他不是整天读书吗?哪来时间交这么多一看就很社会的朋友?

    看来他每次神秘消失就是去交朋友的?

    过子维真是个与众不同的男人啊。煞费苦心神秘消失,就是为了交一堆练武的朋友,而不是去眠花宿柳。

 

    胡思乱想着,过子维已经到我跟前。

    我想说什么,他冷若冰霜,不耐烦地说:“你身体养好了吧。快滚!”

 “滚到哪里去?”

“过黄河,去南方,走到天边去,越远越好,不要让我再看到你!”

   他不由分说把一头雾水、睡眼惺忪的我拉上马,和众人带着我飞奔往前。

 

    一路马蹄凌乱。我想问他怎么回事,回头看他阴沉着脸,比天空还沉,不敢作声。

    哦,对了,我毒杀了他弟弟,我是个蛇蝎心肠的女人。

    想来是过子维善良,不忍心真的让我给他弟弟抵命,所以让我走得越远越好,不要在他跟前晃。

    但是他会带我去哪里呢?

 

    过子维带着我路过盐湖,我的头发还没来得及梳,还好昨天洗过头,没有油到他。我命油我不油天。

    在我们没有见过海的人来看,盐湖就是内陆的海,几乎透明澄净,映着天空。听说夏天的时候,还会有姹紫嫣红的色彩。像玫瑰,像云霞……

    可惜我之前十八年,和师父一起生活,很少出门。只听师父说过盐湖多么美。来到过家,还没到夏天,就失去了自由。

    师父也不知道现在怎么样了?他知道我这个笨拙的徒弟出师不利吗?不过,虽然没有毒杀过子维,却命中了他弟弟,也不算完全失败?

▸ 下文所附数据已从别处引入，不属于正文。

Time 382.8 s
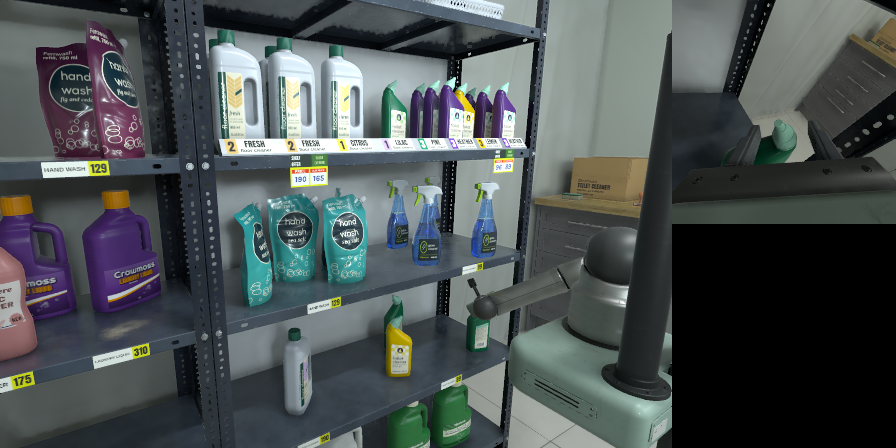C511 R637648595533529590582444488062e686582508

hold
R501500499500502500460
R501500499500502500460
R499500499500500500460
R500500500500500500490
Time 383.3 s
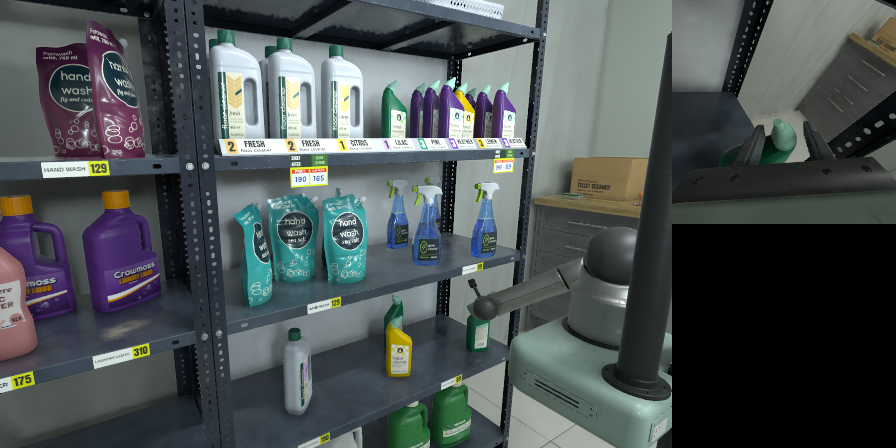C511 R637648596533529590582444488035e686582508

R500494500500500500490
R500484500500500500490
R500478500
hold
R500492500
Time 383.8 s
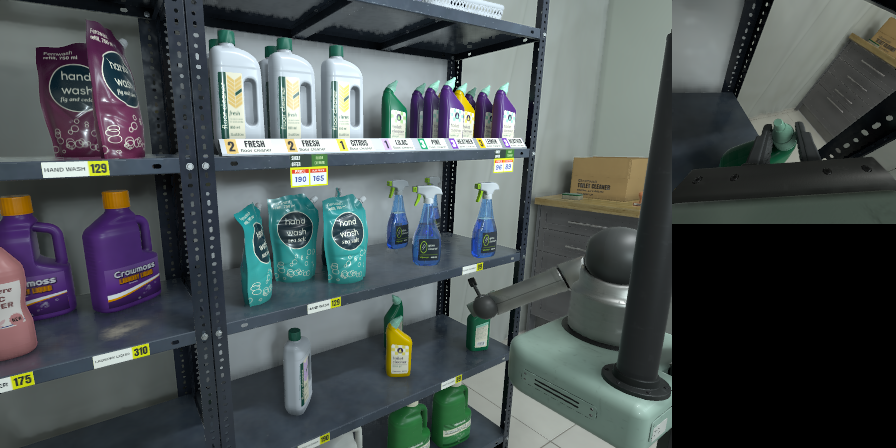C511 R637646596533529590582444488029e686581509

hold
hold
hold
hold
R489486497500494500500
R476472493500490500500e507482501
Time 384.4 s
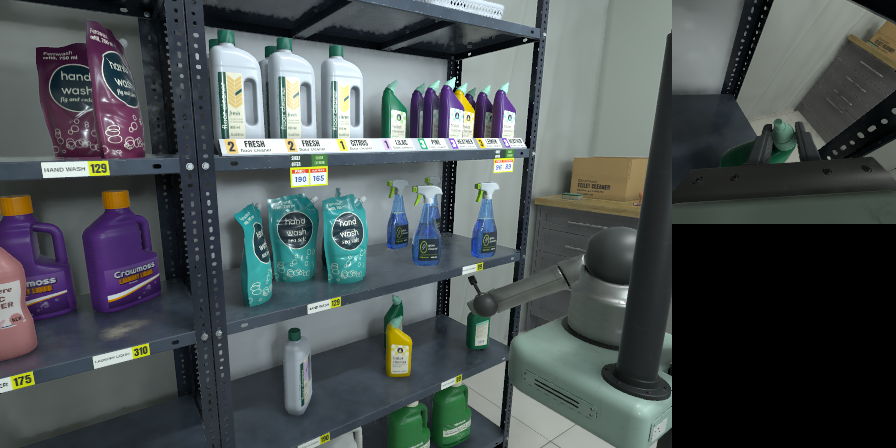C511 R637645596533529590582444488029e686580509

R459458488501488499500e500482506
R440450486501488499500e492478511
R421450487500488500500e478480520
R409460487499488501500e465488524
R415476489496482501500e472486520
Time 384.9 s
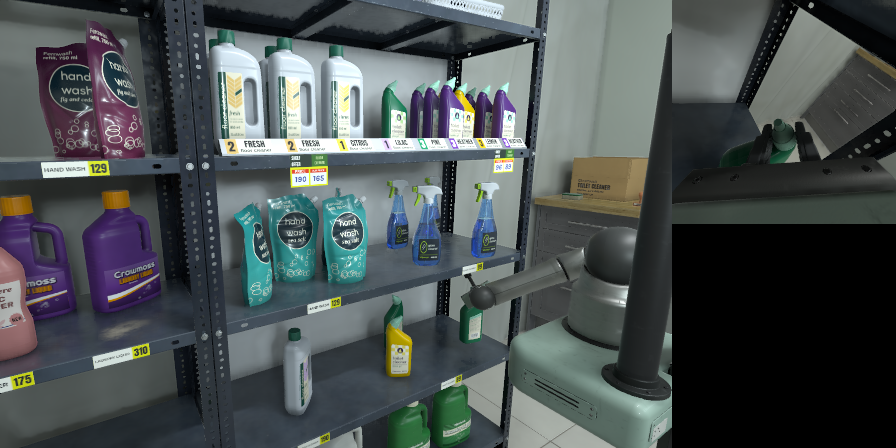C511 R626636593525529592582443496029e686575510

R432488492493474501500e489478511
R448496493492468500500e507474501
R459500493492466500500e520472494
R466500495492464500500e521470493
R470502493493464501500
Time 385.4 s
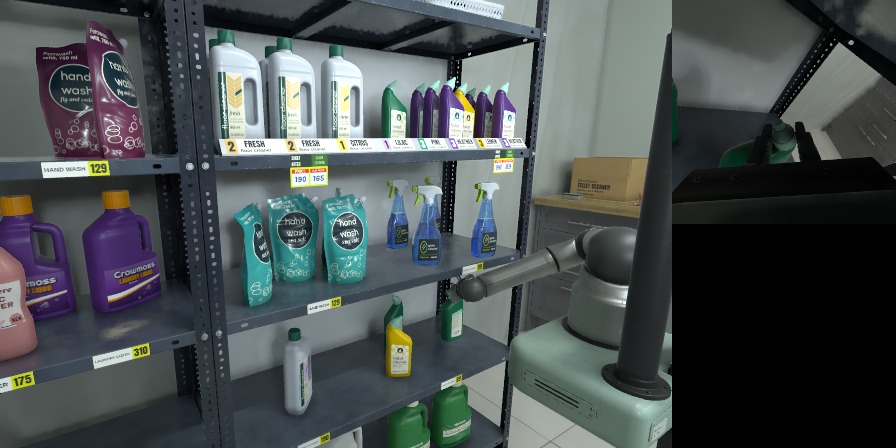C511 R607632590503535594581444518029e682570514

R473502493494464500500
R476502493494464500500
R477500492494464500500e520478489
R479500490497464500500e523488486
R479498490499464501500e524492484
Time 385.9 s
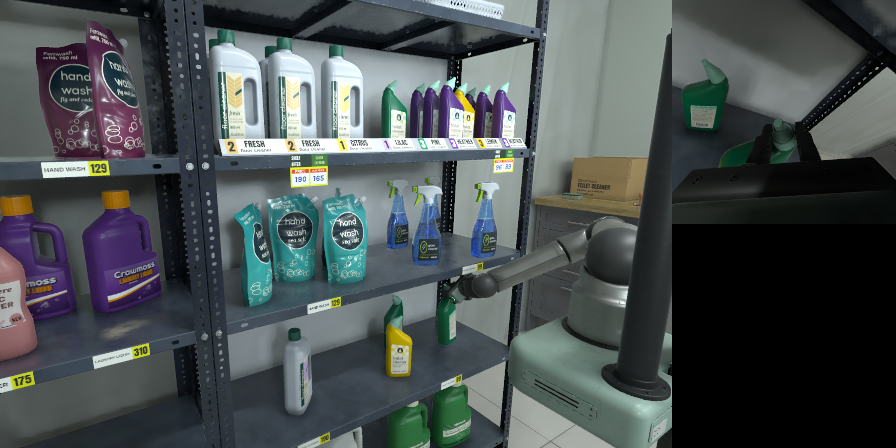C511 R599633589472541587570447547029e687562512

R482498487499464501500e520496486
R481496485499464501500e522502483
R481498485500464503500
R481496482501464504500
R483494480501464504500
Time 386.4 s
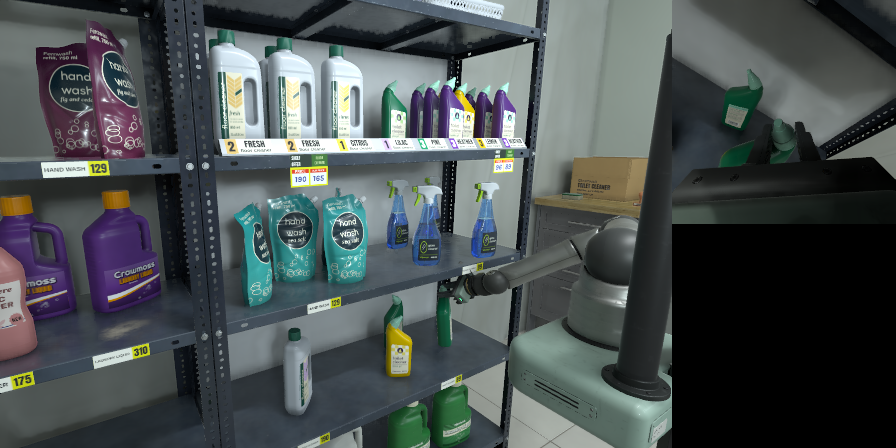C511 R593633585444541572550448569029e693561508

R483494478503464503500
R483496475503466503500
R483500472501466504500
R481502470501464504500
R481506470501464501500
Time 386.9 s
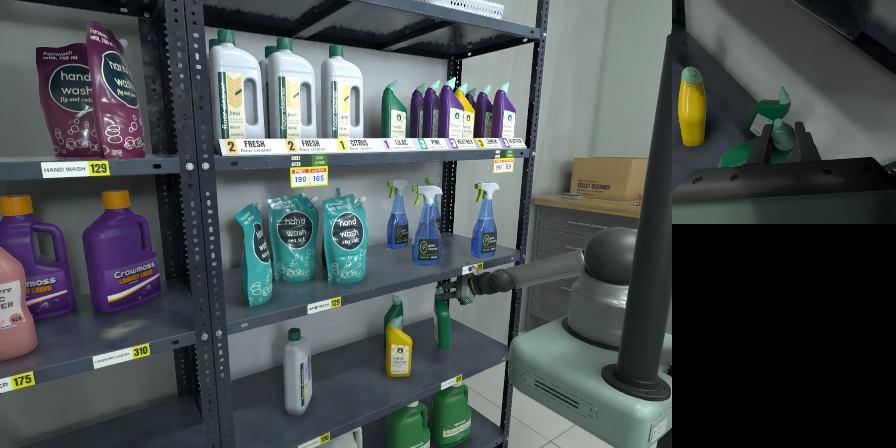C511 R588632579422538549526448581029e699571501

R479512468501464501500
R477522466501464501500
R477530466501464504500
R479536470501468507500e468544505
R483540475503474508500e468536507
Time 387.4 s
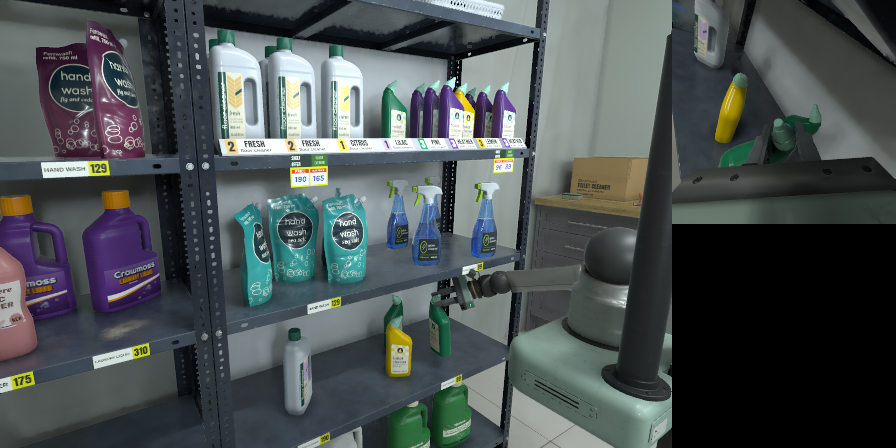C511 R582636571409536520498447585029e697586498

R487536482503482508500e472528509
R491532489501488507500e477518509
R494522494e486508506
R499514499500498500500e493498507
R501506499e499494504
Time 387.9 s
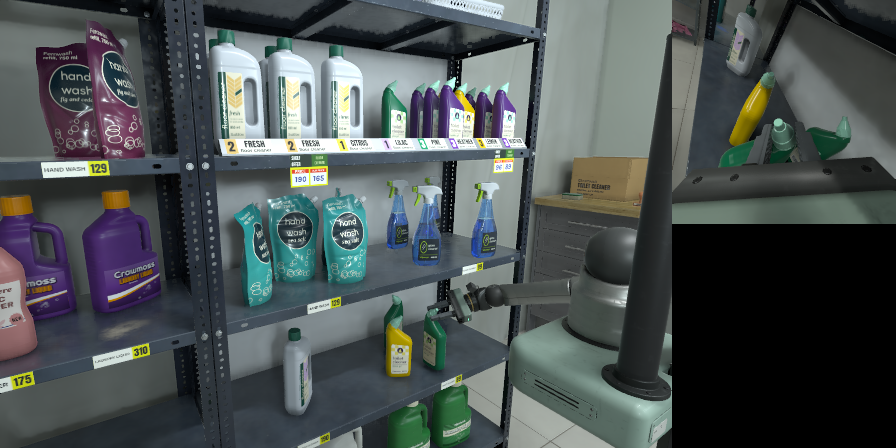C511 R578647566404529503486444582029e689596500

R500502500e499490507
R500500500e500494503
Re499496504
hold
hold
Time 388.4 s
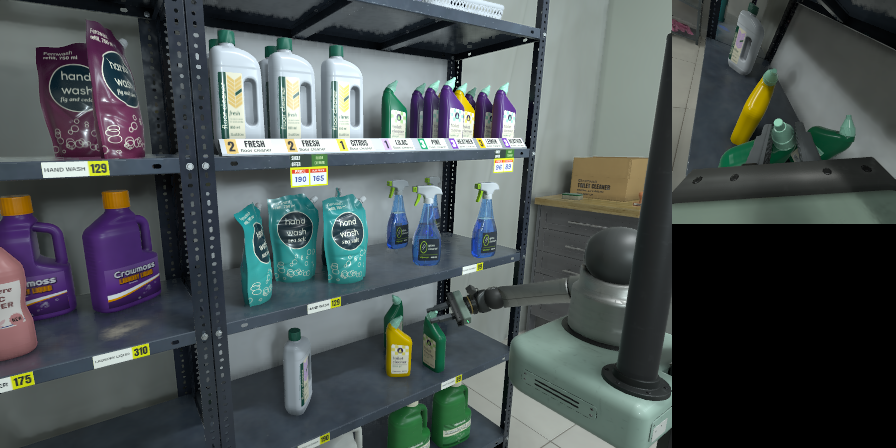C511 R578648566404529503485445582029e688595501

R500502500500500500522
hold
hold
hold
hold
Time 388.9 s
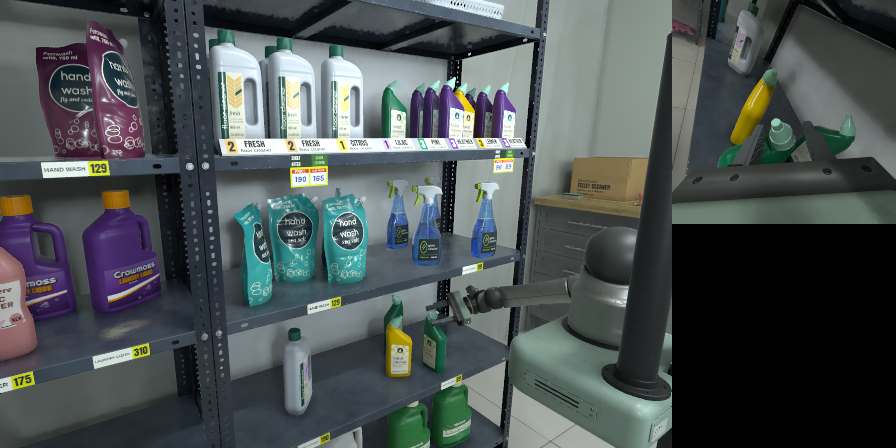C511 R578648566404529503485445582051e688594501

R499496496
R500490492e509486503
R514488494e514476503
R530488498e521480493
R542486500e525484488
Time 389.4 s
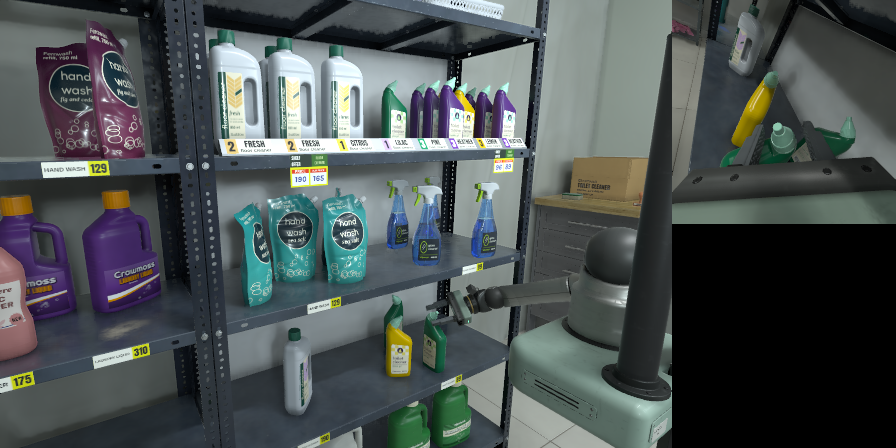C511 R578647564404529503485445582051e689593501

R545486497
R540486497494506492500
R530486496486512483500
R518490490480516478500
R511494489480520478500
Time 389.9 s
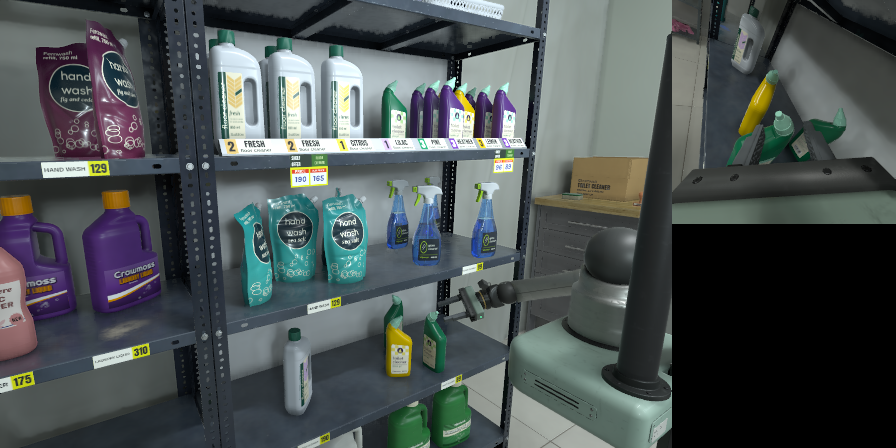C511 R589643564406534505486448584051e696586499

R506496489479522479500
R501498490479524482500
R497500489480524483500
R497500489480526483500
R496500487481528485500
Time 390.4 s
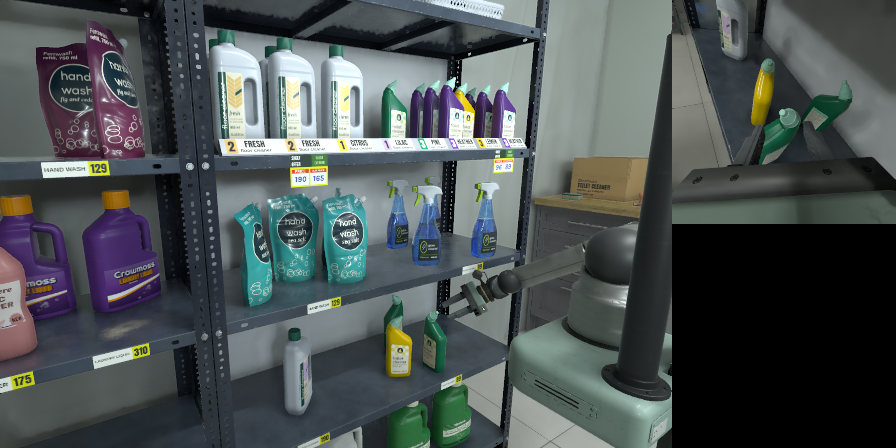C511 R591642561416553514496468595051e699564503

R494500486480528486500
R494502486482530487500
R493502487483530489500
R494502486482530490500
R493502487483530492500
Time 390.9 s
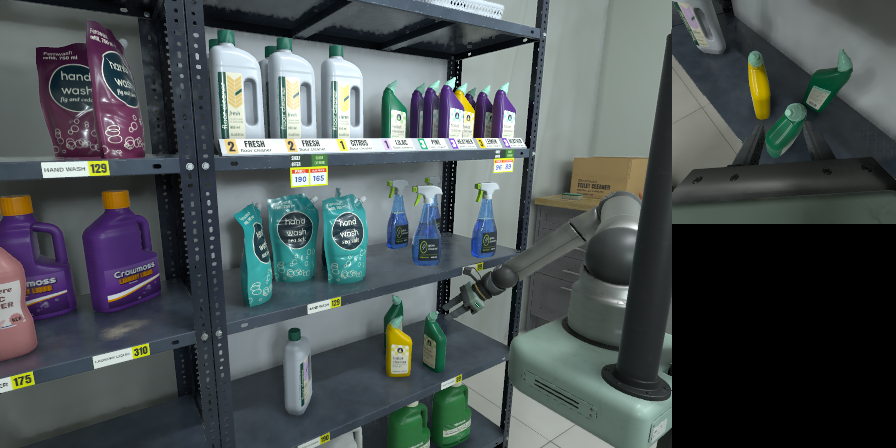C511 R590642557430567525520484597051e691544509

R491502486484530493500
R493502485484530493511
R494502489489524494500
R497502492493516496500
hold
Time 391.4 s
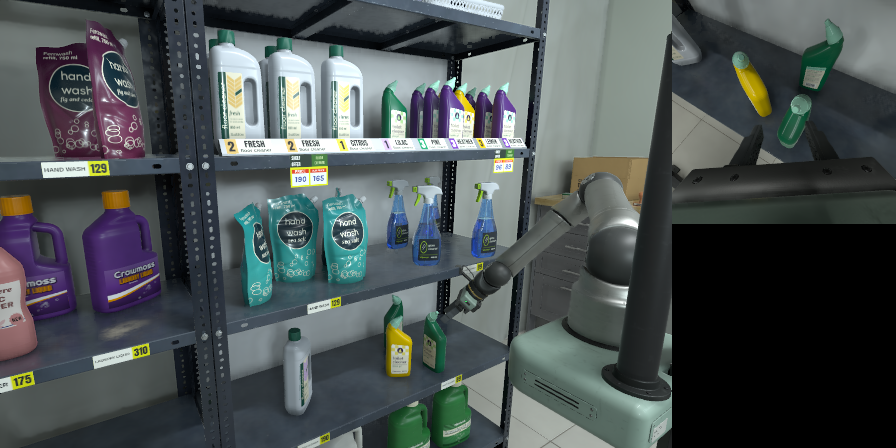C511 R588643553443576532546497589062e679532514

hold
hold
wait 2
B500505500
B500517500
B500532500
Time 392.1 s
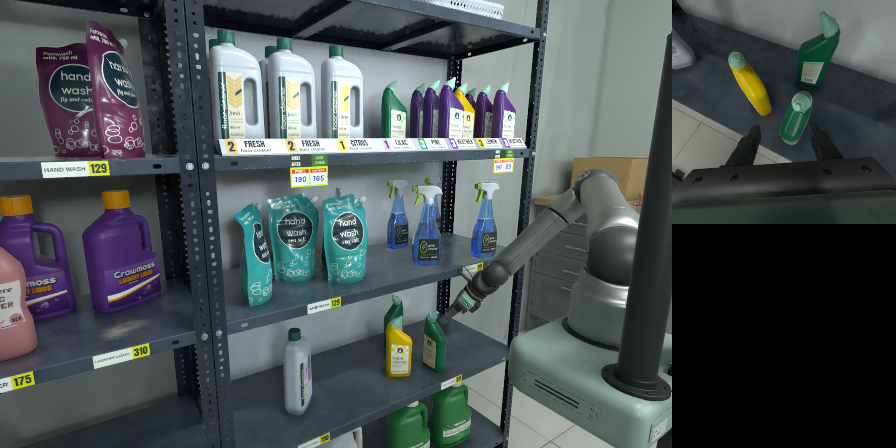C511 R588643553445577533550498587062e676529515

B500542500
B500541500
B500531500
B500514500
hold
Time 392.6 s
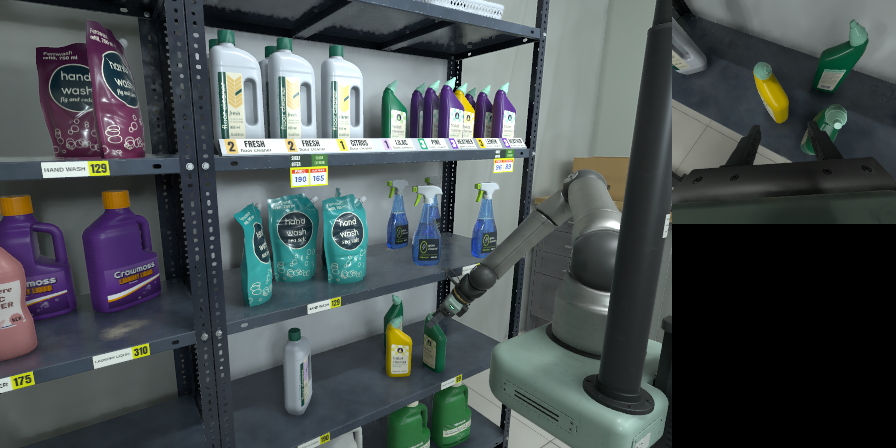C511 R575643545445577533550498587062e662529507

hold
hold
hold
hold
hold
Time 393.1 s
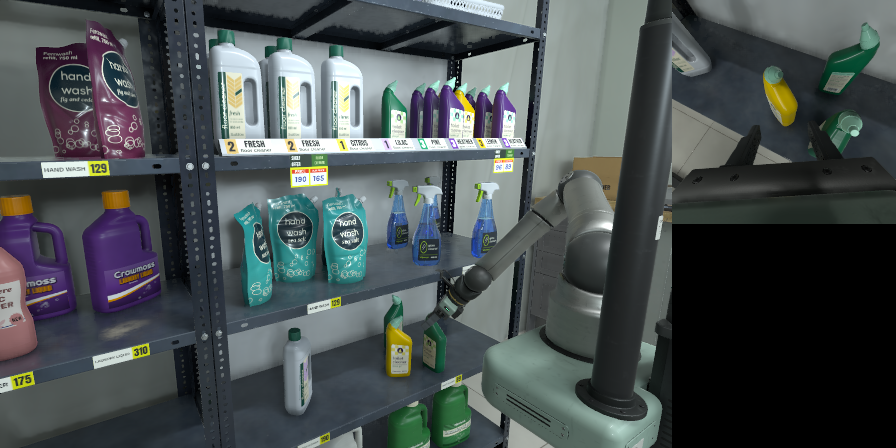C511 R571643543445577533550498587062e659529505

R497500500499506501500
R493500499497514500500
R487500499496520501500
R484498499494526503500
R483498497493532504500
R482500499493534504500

    过子维究竟要带我去哪里?他说的去天边,是真的指很远的地方吗?还是他不想让我生活在这个世界上了?


     ……

    马蹄哒哒。

“停下!”过子维一拉马缰绳,跟着他的一个领头人立刻指挥大家都停下,听他号令。

    万万没想到,过子维看起来文弱书生,脾气很好,在这些武德充沛的汉子里,还是个大哥一样的说一不二的人物!

    这就是金钱的力量吗?

 

    我跳下马,还没来得及多想,忽然发现前面不远就是滚滚黄河,还有个渡口,旁边立块大石头,刻着“蒲津渡”三个字,在深秋的风里平添几分苍凉萧瑟。

    黄河是一条很神秘的河,离它十几米,就仿佛有吞噬一切的魔力,不敢靠近。

    难道过子维杀心又起?准备把我扔进黄河灭口?

    

   既然如此,他半年前何必把我从水中放出,又让人给我治病呢?真是钱多得不在乎,玩游戏吗?

    我思忖着怎么逃出生天,翻身上马,夺路而逃,胜算不大。

    对啊,我想起来了,我是女侠!这半年闲得发慌,经常练武打发时间,武功倒是比跟着师父时,自我感觉进步了不少。看来是师父不会教。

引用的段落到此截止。